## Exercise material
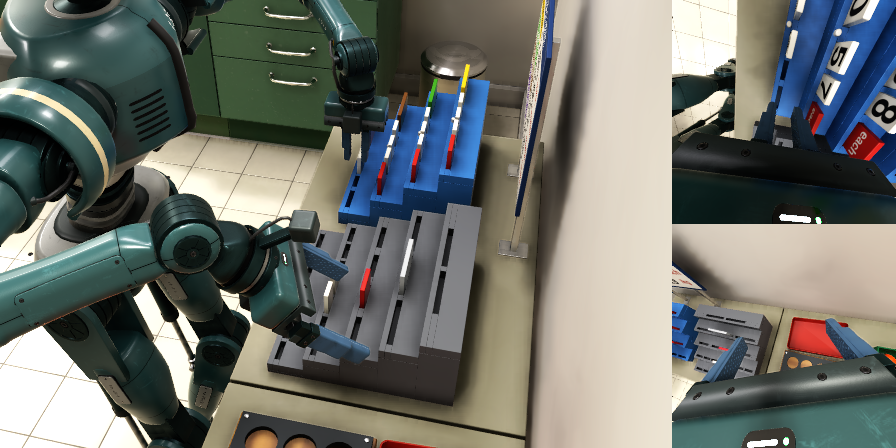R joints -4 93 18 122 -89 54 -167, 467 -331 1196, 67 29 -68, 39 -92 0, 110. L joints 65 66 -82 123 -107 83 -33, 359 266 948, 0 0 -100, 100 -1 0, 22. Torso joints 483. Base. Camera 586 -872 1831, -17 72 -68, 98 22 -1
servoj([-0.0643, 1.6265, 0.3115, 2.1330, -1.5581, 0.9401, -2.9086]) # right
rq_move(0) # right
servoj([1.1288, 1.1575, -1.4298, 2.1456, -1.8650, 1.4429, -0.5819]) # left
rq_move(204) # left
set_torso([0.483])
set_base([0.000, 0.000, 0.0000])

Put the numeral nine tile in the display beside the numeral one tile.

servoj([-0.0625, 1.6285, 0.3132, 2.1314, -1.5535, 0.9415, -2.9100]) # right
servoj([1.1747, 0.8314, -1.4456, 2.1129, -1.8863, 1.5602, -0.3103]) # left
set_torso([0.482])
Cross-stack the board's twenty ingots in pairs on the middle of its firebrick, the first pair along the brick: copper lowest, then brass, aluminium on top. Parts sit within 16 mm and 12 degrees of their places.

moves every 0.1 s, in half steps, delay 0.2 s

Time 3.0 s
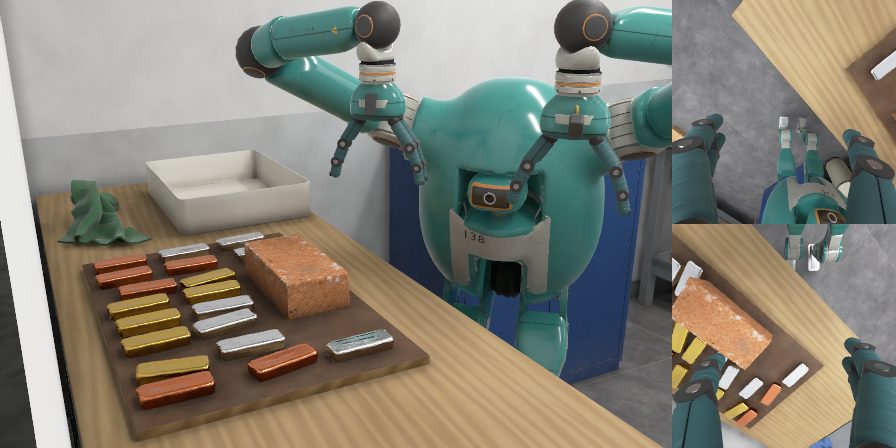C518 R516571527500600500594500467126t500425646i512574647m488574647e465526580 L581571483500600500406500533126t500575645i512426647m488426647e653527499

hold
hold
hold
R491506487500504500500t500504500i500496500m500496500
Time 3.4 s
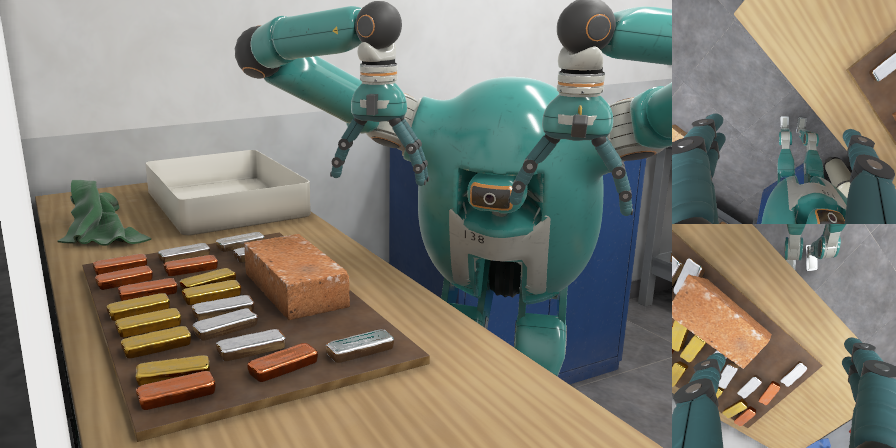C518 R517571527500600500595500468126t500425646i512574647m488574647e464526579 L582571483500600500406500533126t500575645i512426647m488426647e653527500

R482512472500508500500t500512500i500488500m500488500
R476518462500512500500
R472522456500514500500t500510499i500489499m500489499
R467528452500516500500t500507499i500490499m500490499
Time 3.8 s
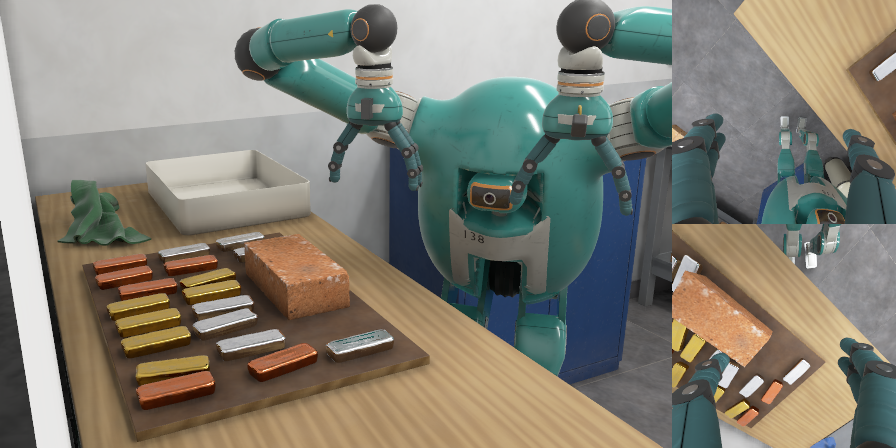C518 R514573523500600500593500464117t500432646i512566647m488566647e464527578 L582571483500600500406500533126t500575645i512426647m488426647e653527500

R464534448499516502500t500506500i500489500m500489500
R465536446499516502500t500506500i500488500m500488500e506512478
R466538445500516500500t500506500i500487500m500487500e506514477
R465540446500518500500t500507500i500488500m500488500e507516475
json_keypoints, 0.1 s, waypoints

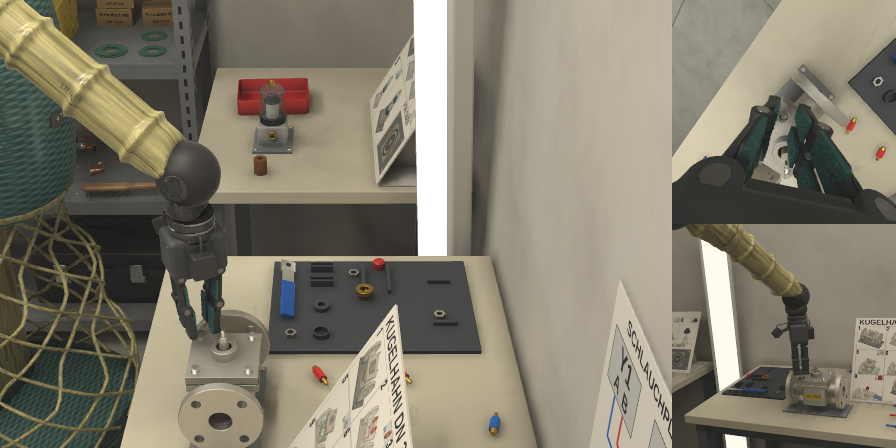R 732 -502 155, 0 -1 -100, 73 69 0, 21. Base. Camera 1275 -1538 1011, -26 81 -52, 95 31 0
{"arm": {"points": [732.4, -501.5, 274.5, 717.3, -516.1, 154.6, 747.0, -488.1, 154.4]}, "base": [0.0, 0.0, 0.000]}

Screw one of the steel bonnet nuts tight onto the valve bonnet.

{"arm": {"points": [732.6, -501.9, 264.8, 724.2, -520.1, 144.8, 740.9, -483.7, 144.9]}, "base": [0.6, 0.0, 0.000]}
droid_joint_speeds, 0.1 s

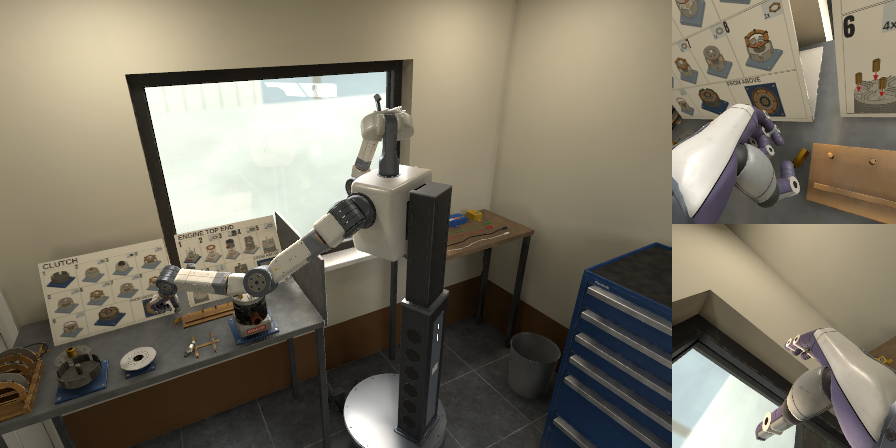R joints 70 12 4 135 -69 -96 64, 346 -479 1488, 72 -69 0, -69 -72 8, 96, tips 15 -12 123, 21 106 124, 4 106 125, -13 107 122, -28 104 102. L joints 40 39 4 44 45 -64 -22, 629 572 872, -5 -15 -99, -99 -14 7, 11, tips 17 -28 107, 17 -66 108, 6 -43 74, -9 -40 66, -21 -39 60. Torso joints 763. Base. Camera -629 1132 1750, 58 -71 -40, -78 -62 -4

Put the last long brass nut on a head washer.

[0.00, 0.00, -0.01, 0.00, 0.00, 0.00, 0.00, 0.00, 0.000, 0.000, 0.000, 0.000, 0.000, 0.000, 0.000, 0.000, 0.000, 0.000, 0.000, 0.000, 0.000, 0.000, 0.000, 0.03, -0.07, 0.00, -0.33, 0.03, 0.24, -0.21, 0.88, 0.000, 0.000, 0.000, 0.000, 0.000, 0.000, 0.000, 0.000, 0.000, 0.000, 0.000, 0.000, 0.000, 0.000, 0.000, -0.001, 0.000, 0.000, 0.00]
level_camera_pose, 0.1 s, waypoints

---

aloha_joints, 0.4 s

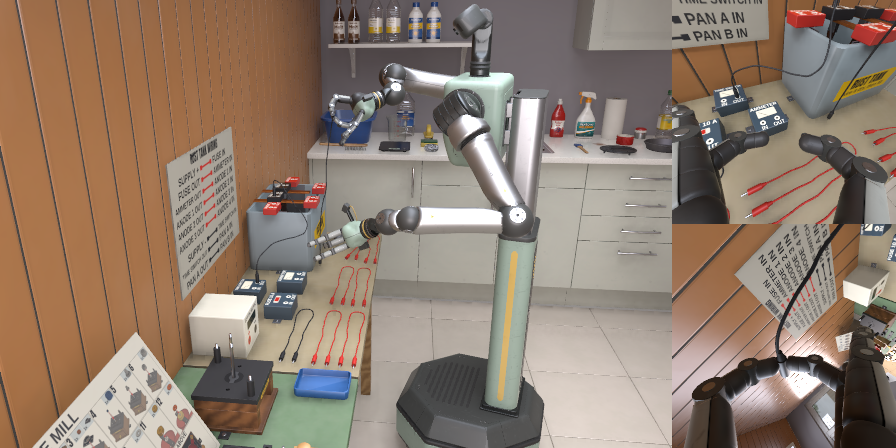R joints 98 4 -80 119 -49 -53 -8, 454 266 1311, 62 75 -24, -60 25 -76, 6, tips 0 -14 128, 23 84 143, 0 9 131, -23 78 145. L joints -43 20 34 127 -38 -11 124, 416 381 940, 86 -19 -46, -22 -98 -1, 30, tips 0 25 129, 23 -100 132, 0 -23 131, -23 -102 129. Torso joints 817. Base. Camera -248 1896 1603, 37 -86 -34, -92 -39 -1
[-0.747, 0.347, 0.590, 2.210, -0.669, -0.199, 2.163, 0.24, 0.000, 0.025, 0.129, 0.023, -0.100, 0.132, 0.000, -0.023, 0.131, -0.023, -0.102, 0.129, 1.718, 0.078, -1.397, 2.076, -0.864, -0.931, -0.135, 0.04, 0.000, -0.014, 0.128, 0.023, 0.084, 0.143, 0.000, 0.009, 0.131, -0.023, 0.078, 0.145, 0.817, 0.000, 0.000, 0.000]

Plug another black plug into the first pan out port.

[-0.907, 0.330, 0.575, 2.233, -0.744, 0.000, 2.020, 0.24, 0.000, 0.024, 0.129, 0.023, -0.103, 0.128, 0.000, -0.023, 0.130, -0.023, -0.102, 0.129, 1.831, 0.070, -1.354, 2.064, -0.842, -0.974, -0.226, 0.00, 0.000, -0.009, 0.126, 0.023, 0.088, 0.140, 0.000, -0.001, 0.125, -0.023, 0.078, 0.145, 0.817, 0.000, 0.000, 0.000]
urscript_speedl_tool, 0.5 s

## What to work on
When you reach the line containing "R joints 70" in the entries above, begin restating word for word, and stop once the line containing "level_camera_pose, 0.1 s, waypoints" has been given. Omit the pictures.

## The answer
R joints 70 12 4 135 -69 -96 64, 346 -479 1488, 72 -69 0, -69 -72 8, 96, tips 15 -12 123, 21 106 124, 4 106 125, -13 107 122, -28 104 102. L joints 40 39 4 44 45 -64 -22, 629 572 872, -5 -15 -99, -99 -14 7, 11, tips 17 -28 107, 17 -66 108, 6 -43 74, -9 -40 66, -21 -39 60. Torso joints 763. Base. Camera -629 1132 1750, 58 -71 -40, -78 -62 -4

Put the last long brass nut on a head washer.

[0.00, 0.00, -0.01, 0.00, 0.00, 0.00, 0.00, 0.00, 0.000, 0.000, 0.000, 0.000, 0.000, 0.000, 0.000, 0.000, 0.000, 0.000, 0.000, 0.000, 0.000, 0.000, 0.000, 0.03, -0.07, 0.00, -0.33, 0.03, 0.24, -0.21, 0.88, 0.000, 0.000, 0.000, 0.000, 0.000, 0.000, 0.000, 0.000, 0.000, 0.000, 0.000, 0.000, 0.000, 0.000, 0.000, -0.001, 0.000, 0.000, 0.00]
level_camera_pose, 0.1 s, waypoints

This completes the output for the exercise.